The effect of the ratio of Λ-shaped shear connectors on the flexural behavior of a reinforced concrete frame

Abstract

Failure in a structural system can appear because of different types of pathologies and can cause a large number of problems during seismic action. Among these pathologies are design and execution flaws, underestimation of the required capacity of cross-section or seismic demand, and use of low quality of materials. The jacketing technique for a frame element is the most common use strengthening method in the practice to remove such disadvantages in a structural system. Then, the shear stress transferability at the concrete-to-concrete interface surface is the main objective. Shear connectors application is a solution for that consideration, but the investigation in the literature focusing this point is not adequate. The effect of the ratio of steel shear connectors on the interfaces of a reinforced concrete frame constructed using reinforced concrete formworks on its flexural behavior is numerically evaluated. Initially, the same ratio of Π-shaped and Λ-shaped shear connectors, 0.312%, is applied to determine the more effective shape. It should be clear that the ratio of shear connectors on any separate surface is calculated as the fraction of the total area of the cross-section of shear connectors placed perpendicularly (Π-shaped) at the surface and the area of that surface.

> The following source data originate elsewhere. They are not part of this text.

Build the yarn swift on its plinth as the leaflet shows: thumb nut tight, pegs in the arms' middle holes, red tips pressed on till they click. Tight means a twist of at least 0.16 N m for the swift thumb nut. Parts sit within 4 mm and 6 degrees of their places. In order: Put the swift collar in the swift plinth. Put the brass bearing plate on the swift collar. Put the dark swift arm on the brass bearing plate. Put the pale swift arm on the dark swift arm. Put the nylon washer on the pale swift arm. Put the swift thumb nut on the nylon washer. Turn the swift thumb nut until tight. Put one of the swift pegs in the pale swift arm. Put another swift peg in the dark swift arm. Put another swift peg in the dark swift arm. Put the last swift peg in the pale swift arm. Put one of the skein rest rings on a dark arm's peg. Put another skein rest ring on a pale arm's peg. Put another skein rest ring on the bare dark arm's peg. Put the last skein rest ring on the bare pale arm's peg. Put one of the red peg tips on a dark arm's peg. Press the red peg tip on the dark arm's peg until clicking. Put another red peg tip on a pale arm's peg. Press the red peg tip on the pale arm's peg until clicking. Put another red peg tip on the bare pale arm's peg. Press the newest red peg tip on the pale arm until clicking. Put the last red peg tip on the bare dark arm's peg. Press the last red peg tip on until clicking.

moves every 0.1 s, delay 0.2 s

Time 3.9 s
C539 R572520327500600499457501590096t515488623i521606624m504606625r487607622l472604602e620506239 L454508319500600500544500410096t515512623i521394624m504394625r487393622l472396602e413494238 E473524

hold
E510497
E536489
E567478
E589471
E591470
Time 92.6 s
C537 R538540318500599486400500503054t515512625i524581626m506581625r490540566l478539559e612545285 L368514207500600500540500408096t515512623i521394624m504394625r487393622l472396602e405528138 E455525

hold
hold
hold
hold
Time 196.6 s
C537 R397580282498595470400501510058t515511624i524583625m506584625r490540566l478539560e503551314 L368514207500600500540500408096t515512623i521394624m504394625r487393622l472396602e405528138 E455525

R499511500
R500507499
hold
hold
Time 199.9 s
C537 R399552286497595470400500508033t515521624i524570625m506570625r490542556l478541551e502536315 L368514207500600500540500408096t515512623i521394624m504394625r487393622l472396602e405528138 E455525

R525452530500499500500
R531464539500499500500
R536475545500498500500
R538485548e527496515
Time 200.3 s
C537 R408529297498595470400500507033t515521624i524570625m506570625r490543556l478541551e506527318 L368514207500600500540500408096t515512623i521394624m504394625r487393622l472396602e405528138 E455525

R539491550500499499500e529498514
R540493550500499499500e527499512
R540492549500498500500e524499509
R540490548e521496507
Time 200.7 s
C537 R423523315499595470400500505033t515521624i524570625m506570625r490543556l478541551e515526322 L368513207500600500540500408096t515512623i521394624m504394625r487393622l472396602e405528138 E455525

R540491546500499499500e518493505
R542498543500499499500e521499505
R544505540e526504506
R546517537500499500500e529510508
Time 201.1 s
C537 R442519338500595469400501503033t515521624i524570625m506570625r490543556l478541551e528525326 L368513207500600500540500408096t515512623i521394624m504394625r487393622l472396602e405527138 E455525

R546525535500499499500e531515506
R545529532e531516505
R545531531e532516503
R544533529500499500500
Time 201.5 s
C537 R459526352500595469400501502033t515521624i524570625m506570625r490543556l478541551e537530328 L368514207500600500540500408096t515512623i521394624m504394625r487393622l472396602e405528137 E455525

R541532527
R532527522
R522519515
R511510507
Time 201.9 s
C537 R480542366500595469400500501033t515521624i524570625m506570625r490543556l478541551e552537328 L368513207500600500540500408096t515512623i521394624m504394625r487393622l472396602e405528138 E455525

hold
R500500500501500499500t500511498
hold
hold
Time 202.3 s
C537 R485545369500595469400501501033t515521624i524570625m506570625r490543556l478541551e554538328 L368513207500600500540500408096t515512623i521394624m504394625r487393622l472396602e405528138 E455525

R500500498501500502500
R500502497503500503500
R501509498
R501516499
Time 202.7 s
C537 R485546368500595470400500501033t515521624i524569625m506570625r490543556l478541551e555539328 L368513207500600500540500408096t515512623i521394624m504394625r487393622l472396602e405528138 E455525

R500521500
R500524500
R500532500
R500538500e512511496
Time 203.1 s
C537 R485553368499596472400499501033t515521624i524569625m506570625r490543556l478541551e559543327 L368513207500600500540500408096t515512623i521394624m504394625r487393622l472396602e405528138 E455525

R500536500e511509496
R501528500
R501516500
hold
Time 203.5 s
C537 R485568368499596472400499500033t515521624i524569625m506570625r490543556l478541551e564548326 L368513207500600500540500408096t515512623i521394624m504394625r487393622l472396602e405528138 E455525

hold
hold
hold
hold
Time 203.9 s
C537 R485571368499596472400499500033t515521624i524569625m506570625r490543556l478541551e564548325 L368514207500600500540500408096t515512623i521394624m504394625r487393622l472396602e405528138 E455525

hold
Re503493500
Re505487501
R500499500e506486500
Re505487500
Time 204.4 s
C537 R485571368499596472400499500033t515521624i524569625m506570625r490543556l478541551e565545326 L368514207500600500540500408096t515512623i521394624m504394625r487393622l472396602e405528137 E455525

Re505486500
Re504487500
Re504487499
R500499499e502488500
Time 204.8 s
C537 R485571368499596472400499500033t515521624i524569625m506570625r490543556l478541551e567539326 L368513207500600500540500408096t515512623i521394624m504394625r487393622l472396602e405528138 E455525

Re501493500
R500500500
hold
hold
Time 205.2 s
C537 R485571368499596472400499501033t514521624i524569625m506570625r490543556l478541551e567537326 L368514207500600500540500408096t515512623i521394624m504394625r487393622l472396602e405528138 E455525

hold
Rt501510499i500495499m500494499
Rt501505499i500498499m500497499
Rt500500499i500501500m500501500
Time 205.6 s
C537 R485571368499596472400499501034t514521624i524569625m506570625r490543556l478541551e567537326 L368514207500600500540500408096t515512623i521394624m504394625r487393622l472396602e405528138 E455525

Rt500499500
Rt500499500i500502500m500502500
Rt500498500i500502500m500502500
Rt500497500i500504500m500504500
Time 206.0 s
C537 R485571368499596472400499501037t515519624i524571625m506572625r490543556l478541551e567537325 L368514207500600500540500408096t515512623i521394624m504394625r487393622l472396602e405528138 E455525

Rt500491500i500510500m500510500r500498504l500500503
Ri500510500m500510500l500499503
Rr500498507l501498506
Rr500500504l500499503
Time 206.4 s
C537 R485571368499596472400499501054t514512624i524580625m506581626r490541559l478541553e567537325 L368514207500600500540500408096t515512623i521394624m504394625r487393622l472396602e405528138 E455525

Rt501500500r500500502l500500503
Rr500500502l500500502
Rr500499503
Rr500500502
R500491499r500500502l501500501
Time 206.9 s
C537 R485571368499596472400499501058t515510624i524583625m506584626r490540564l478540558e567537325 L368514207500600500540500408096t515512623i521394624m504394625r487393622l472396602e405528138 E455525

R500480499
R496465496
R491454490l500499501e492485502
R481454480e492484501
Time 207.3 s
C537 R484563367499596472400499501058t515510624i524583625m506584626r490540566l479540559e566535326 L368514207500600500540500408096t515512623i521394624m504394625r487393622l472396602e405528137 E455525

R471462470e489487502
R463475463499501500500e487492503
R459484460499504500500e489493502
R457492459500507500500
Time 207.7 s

The same ratio is understood as after evaluating the Π-shaped shear links, each of them is replaced by a Λ-shaped link at the same location. As a result, compared to the bending capacity of the frame whose surfaces are smooth, Λ-shaped connectors enhance the bending capacity of the frame up to 9.67% while the amount of improvement brought by Π-shaped ones is modest, about 2.172%. After that, a wide variety of the ratio of Λ-shaped connectors, 9 values, are placed on concrete-to-concrete interfaces. Tremendously, due to clamping stress brought by Λ-shaped shear connectors at the concrete substrates, the nonlinear behavior is improved and the amount of enhancement rises as the number of applied connectors is augmented but not linearly. The most important observation is that the amount of improvement is insignificant after the ratio of shear connectors reaches the percentage of between 0.3% and 0.4%. On the other hand, compared with the frame whose interfaces are smooth, the displacement ductility factor of the frame strengthened using 0.4% decreases an amount of about 30%.